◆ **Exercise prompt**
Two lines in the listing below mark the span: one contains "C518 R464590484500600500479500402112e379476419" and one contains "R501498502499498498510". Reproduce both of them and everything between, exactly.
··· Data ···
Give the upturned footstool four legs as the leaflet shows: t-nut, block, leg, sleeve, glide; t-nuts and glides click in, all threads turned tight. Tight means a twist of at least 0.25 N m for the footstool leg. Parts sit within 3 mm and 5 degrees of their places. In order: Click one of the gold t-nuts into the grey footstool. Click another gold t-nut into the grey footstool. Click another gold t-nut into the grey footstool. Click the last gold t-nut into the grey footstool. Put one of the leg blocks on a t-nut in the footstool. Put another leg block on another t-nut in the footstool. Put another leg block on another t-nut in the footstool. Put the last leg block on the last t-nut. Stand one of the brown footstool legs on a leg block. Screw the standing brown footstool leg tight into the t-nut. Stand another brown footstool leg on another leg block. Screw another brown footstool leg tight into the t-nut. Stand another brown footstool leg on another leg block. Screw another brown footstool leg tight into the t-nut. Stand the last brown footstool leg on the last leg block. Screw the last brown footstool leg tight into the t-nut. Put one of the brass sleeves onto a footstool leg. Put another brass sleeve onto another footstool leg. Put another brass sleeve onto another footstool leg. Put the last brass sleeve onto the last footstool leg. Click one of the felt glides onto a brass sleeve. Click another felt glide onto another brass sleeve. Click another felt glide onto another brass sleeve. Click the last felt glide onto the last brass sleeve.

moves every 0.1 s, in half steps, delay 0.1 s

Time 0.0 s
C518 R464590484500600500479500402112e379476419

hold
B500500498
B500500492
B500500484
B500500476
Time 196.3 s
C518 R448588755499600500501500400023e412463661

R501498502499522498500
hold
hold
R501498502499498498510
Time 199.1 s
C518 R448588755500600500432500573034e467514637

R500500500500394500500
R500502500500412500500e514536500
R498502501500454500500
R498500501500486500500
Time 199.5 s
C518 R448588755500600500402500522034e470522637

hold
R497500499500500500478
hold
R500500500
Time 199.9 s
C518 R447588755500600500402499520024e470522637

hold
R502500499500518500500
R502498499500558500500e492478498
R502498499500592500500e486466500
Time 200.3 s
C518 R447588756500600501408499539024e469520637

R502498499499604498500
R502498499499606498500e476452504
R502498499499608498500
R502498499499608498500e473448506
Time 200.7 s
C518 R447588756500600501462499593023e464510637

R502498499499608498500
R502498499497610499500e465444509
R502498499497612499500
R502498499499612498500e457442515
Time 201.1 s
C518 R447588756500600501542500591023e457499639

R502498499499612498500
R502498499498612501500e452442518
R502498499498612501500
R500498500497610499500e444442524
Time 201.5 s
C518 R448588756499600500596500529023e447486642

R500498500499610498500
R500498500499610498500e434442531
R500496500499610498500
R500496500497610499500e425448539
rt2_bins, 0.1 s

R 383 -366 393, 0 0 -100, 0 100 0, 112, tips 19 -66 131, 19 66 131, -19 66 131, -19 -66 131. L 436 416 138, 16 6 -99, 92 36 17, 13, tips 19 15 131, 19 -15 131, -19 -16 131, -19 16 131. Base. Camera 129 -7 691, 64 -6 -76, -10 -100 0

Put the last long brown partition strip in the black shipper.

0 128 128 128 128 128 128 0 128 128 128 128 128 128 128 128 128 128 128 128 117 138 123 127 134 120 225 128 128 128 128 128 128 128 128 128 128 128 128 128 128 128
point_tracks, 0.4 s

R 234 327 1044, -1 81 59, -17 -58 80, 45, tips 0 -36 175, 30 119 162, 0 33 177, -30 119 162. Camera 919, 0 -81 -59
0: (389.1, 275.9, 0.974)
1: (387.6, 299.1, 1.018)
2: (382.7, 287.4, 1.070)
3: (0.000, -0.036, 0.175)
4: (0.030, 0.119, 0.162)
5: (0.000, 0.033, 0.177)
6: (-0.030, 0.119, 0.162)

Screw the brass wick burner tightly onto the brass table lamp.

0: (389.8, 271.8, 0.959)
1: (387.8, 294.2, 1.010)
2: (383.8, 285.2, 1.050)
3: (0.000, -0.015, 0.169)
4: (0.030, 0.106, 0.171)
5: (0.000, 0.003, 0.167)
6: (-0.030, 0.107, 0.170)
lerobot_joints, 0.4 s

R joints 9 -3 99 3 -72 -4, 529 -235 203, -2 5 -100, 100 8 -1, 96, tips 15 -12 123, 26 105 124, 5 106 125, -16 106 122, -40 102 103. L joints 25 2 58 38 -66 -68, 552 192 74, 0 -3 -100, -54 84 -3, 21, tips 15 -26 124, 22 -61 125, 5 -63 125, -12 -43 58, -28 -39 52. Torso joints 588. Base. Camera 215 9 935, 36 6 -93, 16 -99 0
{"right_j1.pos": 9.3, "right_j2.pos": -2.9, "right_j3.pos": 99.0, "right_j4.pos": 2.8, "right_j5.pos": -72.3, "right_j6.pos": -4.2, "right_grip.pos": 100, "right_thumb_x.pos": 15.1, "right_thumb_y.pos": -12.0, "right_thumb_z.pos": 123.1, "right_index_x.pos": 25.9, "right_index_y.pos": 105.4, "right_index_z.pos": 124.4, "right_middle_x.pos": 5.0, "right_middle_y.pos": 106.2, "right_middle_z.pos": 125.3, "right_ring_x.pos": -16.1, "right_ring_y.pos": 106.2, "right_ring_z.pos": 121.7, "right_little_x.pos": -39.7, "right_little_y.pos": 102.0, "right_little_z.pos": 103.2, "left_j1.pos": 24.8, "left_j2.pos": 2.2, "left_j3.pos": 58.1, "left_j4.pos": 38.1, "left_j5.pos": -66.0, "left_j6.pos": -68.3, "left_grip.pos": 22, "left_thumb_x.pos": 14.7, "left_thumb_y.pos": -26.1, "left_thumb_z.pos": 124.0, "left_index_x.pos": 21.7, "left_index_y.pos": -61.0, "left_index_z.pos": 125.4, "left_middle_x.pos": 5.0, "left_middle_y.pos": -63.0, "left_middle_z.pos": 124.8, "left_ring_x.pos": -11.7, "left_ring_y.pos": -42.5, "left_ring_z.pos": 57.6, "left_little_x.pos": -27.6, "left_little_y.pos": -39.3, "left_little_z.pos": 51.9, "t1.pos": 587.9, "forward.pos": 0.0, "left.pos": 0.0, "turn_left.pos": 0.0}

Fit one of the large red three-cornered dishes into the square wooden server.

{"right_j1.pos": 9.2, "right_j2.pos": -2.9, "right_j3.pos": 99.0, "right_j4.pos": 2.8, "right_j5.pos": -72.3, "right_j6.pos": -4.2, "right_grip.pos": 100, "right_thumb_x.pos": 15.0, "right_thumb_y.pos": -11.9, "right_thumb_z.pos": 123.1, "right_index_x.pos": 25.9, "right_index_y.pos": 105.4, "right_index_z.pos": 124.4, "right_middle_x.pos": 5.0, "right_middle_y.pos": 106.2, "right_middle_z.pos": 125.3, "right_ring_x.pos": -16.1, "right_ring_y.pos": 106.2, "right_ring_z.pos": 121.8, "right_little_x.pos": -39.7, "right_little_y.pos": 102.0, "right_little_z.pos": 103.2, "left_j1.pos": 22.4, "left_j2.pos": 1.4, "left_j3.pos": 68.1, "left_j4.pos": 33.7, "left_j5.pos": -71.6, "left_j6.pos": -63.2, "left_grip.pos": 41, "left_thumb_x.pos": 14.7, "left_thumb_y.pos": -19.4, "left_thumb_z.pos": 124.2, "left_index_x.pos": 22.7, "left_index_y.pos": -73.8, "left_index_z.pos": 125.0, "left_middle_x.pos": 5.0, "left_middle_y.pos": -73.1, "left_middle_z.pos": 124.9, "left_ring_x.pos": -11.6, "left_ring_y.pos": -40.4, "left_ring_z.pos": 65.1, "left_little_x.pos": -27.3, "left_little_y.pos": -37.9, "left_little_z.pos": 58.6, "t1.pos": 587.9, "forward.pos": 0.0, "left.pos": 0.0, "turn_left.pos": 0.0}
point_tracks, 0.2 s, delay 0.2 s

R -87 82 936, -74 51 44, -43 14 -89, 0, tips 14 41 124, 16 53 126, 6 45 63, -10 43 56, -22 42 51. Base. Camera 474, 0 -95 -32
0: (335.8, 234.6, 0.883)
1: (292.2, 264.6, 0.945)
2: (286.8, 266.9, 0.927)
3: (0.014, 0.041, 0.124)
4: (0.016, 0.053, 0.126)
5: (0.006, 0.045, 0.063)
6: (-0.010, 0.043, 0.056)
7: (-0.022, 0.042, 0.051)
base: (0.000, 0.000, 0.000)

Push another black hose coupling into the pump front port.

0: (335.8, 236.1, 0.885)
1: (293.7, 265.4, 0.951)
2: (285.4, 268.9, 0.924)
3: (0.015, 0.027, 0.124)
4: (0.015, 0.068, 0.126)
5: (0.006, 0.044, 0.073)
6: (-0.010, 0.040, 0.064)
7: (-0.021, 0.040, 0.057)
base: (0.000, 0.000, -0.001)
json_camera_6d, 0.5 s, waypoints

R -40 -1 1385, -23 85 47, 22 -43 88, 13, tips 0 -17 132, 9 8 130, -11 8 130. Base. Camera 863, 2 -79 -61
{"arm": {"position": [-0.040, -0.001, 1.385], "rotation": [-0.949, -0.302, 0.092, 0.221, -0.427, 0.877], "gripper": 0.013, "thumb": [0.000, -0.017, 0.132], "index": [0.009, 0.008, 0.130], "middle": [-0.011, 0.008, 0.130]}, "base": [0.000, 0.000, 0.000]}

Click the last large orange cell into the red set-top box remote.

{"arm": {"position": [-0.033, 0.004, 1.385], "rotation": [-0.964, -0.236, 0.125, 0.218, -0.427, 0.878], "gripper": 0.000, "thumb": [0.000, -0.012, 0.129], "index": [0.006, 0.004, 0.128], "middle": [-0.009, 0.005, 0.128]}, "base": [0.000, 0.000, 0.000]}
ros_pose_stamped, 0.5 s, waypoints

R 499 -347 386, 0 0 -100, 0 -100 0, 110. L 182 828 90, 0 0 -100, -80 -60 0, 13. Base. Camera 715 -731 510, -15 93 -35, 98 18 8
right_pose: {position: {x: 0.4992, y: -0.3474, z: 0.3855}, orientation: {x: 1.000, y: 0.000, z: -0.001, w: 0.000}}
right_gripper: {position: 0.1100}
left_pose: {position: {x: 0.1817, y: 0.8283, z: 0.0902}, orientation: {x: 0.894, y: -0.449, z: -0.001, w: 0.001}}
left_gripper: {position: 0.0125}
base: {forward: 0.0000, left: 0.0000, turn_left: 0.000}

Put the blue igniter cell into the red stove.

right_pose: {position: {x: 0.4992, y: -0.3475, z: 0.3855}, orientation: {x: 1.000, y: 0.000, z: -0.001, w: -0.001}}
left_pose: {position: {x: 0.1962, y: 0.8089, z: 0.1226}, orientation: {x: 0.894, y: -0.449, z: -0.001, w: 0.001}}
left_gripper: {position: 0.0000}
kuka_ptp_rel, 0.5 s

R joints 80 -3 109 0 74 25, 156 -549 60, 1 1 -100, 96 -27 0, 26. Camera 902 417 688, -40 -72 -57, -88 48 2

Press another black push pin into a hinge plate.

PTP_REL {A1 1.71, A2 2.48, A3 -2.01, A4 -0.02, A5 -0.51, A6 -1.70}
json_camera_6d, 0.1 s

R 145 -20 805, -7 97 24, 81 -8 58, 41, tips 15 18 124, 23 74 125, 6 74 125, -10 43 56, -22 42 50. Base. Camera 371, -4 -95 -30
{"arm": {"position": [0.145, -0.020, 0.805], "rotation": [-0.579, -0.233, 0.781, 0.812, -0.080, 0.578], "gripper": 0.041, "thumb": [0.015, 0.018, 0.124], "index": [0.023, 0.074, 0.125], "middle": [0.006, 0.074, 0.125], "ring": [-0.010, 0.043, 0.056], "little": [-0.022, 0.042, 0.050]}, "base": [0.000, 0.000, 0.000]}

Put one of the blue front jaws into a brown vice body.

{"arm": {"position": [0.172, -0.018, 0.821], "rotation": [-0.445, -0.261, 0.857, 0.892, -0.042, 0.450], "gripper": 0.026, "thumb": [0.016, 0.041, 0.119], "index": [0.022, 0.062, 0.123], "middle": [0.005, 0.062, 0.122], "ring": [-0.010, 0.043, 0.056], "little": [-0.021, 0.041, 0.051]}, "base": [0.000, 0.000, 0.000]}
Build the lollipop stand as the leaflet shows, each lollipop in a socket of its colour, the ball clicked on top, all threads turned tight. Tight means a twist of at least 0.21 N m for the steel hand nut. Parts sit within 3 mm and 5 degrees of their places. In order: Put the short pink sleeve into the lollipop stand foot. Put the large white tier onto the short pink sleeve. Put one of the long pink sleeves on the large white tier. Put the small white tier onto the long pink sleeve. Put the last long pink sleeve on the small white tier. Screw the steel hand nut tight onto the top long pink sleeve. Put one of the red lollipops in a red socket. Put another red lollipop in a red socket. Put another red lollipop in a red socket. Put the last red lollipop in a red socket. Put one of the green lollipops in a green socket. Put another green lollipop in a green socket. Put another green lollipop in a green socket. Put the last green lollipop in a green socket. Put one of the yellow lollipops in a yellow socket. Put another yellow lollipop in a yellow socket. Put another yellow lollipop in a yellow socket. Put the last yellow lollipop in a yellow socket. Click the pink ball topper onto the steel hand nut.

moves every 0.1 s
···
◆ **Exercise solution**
C518 R464590484500600500479500402112e379476419

hold
B500500498
B500500492
B500500484
B500500476
Time 196.3 s
C518 R448588755499600500501500400023e412463661

R501498502499522498500
hold
hold
R501498502499498498510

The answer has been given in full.